The primary therapy for heart failure (for this discussion limited to heart failure due to reduced ejection fraction, in contrast to the less frequent, but not uncommon, heart failure with preserved ejection fraction, or diastolic heart failure) remains identifying and mitigating the risk factors that caused the heart failure, which means those that exacerbate ischemic heart disease, diabetes, hypertension, valvular disease, etc. An echocardiogram is the least expensive and most information-dense diagnostic tool you can use next to a good history and physical, to help confirm or deny the diagnosis.
When you all were getting your medical training (depending on your age and when that was, of course), the fundamentals of heart failure drug management were inculcated into your curriculum whether or not you intended to do primary care or other non-cardiology fields. First was digitalis, a very dangerous and tricky drug used as a poison centuries ago, but very useful in skilled clinician’s hands for its inotropic effect, mitigated by an unfortunate LD50 of 50%! Next up was the advent of diuretics (for preload reduction) with the toxic mercuhydrin in the late 1940s, but then the loop diuretics in different flavors and potency appeared, and have remained as a mainstay since.
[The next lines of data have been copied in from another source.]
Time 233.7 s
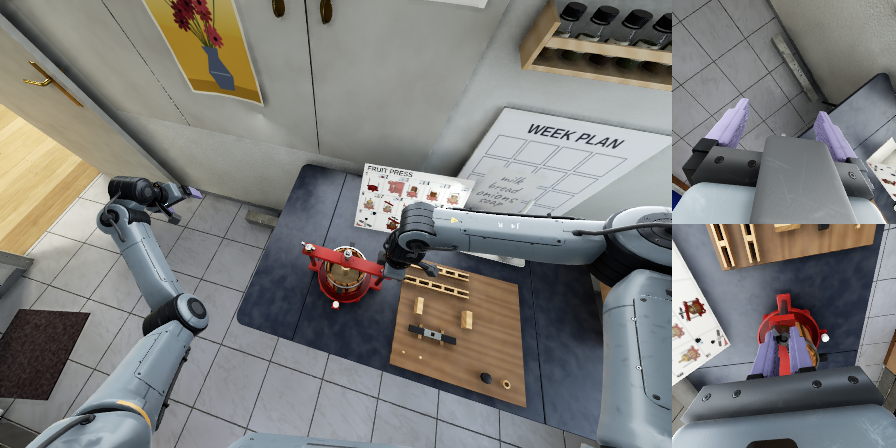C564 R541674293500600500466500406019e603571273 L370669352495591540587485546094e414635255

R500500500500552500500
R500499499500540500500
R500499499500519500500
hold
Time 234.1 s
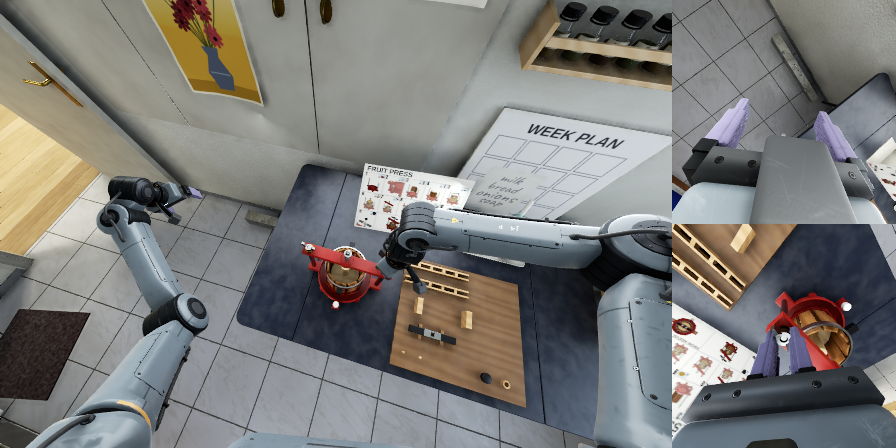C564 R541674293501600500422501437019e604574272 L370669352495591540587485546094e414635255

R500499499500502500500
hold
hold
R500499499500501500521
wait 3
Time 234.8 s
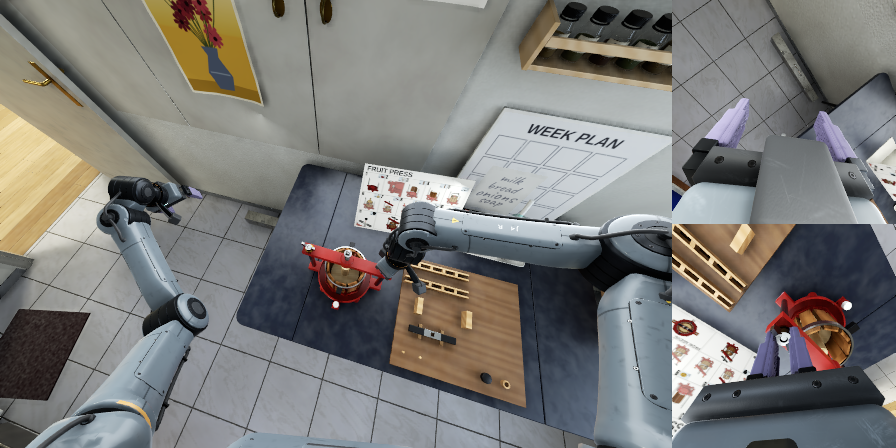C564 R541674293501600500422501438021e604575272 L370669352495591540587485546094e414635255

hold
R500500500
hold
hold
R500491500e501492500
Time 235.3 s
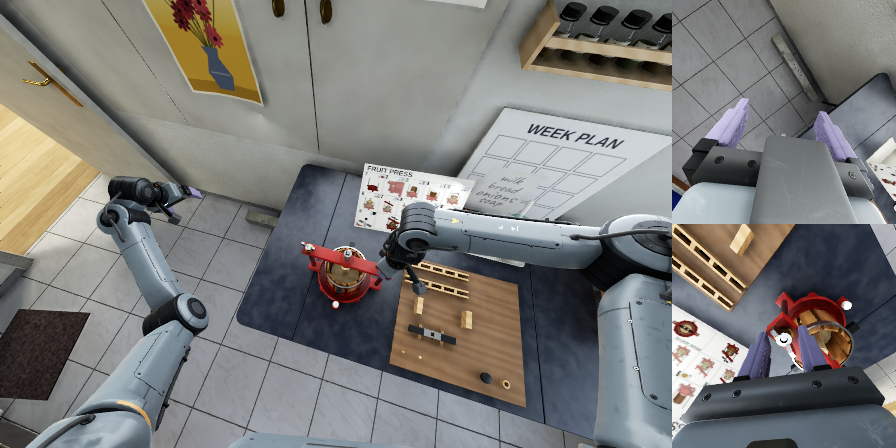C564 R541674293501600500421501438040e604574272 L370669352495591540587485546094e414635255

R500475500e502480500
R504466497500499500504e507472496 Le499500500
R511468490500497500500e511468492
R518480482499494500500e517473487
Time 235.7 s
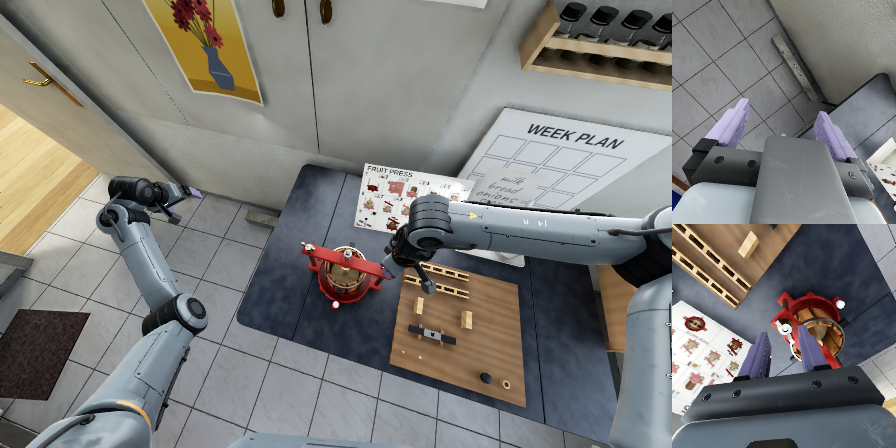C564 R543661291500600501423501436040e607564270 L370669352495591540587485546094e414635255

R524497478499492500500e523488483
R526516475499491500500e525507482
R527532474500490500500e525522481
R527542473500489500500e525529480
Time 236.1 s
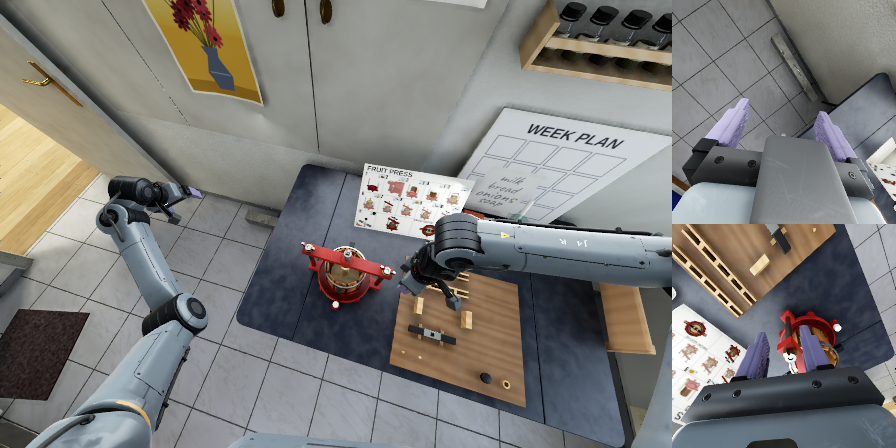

As the role of the adrenergic nervous system in heart failure was postulated in the late 1960s, the heroic Scandinavians led the way with beta-blockers with almost incredibly good outcome data validated in large trials over the next few decades. Then the impact of manipulating basic cardiovascular pathophysiology by impedance (or afterload) reduction with direct vasodilators like hydralazine and nitrates showed benefit (and are quite underutilized), with the additional benefit of lowering pulmonary artery pressures. Impedance reduction became even more prevalent by elucidating the role of the renin-angiotensin-aldosterone system, which led to the use of angiotensin-converting enzymes, angiotensin receptor blockers, and direct aldosterone antagonists like spironolactone and eplerenone. These validated evidence based pharmacologic therapies when implemented in skilled heart failure disease management programs have radically altered the quality and quantity of life for heart failure patients to the good, and have positively impacted the health economic implications for society by reducing the cost of care by fewer unexpected encounters with their doctors and fewer hospitalizations.
Indeed, good heart failure therapy has allowed the management of many patients to shift from cardiologists and heart failure specialists towards a primary care environment. This would be great were it not for the very counterproductive reality of overworked primary care providers with inadequate time and resources to do the job they know how to do. The increased use of superbly trained mid-level providers like advanced practice nurses working at the top of their licenses in an integrated healthcare environment could further improve all outcome metrics. But that’s a topic for a future post.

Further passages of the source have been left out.